Todo esto exige de la Iglesia y de cada uno de sus miembros asumir la misma actitud de María: “Hágase en mí según tu Palabra”. Es decir, aceptar la misión que se le ha entregado para el bien de la humanidad y para manifestar la auténtica gloria de Dios. Con el “” continuo de la Iglesia, Jesús se sigue dando a conocer como la Palabra de Vida; Jesús se presenta como el verdadero dador de gracia y sanación espiritual; Jesús se sigue manifestando como el Dios de la misericordia que todo lo perdona; Jesús se presenta como el alimento de salvación para los seres humanos; Jesús se sigue mostrando como el Pastor Bueno que quiere la unidad de todos en un solo rebaño bajo el único cayado de su amor; Jesús se presenta como Aquel que es el mismo ayer hoy y siempre.

Así pues, esta fiesta de María, en su advocación de Chiquinquirá, con el cariñoso apelativo de “Chinita”, llega a ser un momento oportuno, “kairós”, para que volvamos a repensarnos como herederos suyos en el sabio cumplimiento de la Palabra de Dios, a fin de reafirmar nuestra vocación de Iglesia evangelizadora y para que, en el hoy de nuestra historia, seamos cooperadores en la obra de la nueva creación-salvación iniciada por Jesús y que día a día debe ir alcanzando su perfeccionamiento.

Desde esta perspectiva, en el marco del año de la fe que hemos venido celebrando y en vísperas del Cam-Comla ¿Qué nos dice el Espíritu? ¿Qué nos dice el ejemplo de María? ¿Qué hemos de hacer? Se trata de buscar luces para nuestra identidad cristiana y nuestro quehacer como discípulos misioneros del Señor Jesús.

El momento actual de nuestra vida como creyentes y miembros de la Iglesia está bien signado por la contradicción. Hay violencia de todo tipo alrededor del mundo. No escapamos a ello en nuestras comunidades.

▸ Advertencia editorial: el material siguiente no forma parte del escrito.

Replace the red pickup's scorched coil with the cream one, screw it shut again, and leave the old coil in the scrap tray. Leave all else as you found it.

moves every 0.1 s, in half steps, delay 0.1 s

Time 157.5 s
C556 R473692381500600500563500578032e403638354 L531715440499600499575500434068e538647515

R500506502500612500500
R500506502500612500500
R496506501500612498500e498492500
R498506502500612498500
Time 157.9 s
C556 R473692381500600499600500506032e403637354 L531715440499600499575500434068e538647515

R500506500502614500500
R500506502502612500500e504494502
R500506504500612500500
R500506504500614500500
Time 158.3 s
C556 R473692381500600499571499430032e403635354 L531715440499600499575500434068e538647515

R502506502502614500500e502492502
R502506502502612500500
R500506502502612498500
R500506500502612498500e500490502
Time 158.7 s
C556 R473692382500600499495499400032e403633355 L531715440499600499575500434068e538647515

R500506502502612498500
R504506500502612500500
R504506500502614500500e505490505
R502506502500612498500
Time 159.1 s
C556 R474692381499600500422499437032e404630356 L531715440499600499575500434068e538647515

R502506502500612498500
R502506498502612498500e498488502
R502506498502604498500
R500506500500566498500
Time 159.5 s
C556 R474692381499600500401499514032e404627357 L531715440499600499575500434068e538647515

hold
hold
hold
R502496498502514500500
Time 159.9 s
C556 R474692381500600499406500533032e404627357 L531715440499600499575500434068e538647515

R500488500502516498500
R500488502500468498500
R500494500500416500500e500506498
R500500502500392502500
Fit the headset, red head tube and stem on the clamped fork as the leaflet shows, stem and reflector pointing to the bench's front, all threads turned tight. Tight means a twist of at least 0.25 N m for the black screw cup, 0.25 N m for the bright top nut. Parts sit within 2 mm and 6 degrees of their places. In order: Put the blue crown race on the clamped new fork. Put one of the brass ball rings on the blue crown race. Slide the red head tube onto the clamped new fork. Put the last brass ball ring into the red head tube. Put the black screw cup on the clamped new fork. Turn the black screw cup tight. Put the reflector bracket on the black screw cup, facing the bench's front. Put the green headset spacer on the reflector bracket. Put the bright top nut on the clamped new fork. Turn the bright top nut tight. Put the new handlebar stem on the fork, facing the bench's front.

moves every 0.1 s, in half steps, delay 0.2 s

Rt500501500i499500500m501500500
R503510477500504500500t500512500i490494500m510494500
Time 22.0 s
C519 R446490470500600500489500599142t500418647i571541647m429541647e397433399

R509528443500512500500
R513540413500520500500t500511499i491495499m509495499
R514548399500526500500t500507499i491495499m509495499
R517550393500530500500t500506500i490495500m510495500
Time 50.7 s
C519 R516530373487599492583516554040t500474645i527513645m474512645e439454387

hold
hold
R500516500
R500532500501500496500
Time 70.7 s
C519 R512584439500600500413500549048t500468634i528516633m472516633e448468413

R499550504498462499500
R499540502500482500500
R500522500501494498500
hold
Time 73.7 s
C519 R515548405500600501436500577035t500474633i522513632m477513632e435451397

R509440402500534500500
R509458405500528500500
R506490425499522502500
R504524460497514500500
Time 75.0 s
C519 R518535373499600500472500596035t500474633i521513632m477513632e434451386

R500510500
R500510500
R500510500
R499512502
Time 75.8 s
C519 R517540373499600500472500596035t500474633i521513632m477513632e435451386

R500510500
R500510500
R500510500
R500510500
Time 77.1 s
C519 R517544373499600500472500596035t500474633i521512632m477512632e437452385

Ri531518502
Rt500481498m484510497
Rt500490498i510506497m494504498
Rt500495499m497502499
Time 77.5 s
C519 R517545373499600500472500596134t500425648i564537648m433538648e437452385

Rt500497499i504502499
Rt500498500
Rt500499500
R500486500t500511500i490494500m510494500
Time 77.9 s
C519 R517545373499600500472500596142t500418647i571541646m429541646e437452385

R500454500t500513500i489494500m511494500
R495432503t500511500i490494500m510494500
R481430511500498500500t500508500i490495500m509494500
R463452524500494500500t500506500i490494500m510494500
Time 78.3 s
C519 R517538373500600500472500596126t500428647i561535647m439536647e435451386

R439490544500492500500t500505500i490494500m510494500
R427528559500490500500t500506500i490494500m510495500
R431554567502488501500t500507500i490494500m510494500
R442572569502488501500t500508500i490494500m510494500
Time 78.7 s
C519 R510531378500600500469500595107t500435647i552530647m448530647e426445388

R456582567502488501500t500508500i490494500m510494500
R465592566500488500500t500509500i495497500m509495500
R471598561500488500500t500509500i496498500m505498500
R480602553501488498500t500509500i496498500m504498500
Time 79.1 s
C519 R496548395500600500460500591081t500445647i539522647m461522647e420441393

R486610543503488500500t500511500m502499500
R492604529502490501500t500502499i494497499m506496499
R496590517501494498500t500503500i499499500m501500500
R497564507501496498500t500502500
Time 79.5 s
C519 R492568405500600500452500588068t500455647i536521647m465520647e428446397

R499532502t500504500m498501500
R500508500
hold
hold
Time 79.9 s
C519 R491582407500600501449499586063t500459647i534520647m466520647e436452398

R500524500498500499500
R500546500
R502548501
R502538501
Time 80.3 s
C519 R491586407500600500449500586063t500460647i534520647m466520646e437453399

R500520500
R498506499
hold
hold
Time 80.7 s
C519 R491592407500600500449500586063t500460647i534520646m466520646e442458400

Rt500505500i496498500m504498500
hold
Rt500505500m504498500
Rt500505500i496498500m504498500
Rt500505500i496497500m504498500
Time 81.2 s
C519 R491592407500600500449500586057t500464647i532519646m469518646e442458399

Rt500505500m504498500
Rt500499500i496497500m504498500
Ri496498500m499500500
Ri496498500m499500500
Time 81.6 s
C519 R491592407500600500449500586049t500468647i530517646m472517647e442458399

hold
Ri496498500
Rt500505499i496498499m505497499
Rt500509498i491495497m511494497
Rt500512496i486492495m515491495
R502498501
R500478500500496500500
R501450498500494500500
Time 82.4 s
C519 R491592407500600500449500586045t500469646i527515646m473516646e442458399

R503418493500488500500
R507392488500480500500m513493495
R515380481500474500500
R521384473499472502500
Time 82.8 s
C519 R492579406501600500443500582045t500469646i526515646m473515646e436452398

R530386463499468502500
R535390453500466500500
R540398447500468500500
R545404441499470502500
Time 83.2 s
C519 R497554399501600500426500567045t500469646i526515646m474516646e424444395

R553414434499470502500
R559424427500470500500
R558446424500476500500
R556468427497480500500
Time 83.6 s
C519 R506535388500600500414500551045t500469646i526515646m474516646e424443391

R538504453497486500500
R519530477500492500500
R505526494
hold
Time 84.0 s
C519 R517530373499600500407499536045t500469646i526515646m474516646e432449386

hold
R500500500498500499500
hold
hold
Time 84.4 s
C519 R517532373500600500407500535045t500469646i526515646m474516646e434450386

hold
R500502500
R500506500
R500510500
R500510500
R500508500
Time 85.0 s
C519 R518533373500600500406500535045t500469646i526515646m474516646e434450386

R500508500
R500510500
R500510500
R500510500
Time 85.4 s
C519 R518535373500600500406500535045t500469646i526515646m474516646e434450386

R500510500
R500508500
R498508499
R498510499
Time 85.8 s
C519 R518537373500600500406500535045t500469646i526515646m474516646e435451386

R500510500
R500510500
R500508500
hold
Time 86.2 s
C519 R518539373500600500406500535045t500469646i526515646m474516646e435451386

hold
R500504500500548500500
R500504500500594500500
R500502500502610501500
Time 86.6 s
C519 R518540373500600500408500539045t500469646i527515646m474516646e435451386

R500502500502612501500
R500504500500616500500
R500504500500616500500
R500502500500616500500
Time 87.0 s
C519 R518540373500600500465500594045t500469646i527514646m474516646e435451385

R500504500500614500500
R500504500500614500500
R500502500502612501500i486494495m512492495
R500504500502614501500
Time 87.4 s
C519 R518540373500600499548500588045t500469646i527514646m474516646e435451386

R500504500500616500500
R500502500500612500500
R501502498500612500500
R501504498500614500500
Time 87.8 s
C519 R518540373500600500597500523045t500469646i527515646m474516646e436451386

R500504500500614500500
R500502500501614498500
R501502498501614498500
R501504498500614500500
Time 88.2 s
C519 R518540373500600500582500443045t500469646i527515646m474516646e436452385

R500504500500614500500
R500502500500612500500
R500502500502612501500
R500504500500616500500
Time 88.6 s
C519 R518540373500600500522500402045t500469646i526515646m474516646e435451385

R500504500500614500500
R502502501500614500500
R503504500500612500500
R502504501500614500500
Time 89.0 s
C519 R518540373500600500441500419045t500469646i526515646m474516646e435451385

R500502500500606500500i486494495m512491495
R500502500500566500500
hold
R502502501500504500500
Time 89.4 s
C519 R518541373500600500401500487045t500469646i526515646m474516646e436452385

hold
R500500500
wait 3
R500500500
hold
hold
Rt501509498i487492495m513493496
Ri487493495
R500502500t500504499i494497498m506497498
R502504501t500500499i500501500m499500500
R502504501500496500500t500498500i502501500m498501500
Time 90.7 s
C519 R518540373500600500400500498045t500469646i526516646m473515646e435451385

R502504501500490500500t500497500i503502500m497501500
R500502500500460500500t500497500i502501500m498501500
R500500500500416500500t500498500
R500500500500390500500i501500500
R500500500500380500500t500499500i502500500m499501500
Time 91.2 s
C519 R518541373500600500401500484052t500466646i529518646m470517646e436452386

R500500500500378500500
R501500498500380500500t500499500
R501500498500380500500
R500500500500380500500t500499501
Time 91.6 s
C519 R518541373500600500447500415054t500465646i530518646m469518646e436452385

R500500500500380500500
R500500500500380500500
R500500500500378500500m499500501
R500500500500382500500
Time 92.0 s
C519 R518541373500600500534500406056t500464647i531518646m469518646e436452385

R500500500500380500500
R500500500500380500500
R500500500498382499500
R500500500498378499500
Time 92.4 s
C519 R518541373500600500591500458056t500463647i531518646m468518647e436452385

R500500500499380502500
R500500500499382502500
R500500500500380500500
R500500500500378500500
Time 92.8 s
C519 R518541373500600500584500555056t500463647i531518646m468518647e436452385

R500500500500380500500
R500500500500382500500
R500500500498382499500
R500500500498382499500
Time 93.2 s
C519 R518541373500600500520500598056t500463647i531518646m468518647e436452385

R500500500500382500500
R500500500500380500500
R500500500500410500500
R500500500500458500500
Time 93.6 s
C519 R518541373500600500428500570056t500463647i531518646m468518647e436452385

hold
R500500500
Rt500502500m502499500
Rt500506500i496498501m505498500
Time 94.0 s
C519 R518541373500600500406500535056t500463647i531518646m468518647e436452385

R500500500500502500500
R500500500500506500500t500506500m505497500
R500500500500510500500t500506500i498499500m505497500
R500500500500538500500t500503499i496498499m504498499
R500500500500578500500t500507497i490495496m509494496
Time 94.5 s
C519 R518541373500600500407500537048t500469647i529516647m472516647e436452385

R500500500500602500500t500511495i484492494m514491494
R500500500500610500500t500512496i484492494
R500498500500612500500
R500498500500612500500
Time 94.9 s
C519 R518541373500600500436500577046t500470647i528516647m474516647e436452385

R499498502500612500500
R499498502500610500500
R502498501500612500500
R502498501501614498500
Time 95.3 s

Violencia que tiene su origen en el egoísmo y en el materialismo, frutos del individualismo y del relativismo ético. La violencia no es sólo la de las armas o la de los delincuentes. Es todo tipo de acción negativa que atenta contra la dignidad de la persona humana: así, entonces es violencia el desprecio del inmigrante, el  mal trato a los demás, el engaño al cónyuge, el descuido de la educación de los hijos, el valerse de las posiciones sociales para profundizar las brechas existentes en la sociedad… A esto se añaden la violencia de la pornografía, de la prostitución, del narcotráfico, de la trata de personas, del sicariato, del secuestro, de la extorsión venga de donde venga…Y de todo tipo de violencia surgen los antivalores que van minando la conciencia de no pocos o se pretenden imponer como nuevos y aceptables estilos de vida: la falta de solidaridad, el pensar que todo vale o está permitido, la mediocridad y el rechazo a compromisos serios y permanentes. En el fondo, la violencia es fruto de la necedad, que se aleja del temor de Dios: y el violento, aunque aparezca como “inteligente, vivo y capaz de muchas cosas” es un insensato, un necio y, por tanto no es quien tiene sabiduría.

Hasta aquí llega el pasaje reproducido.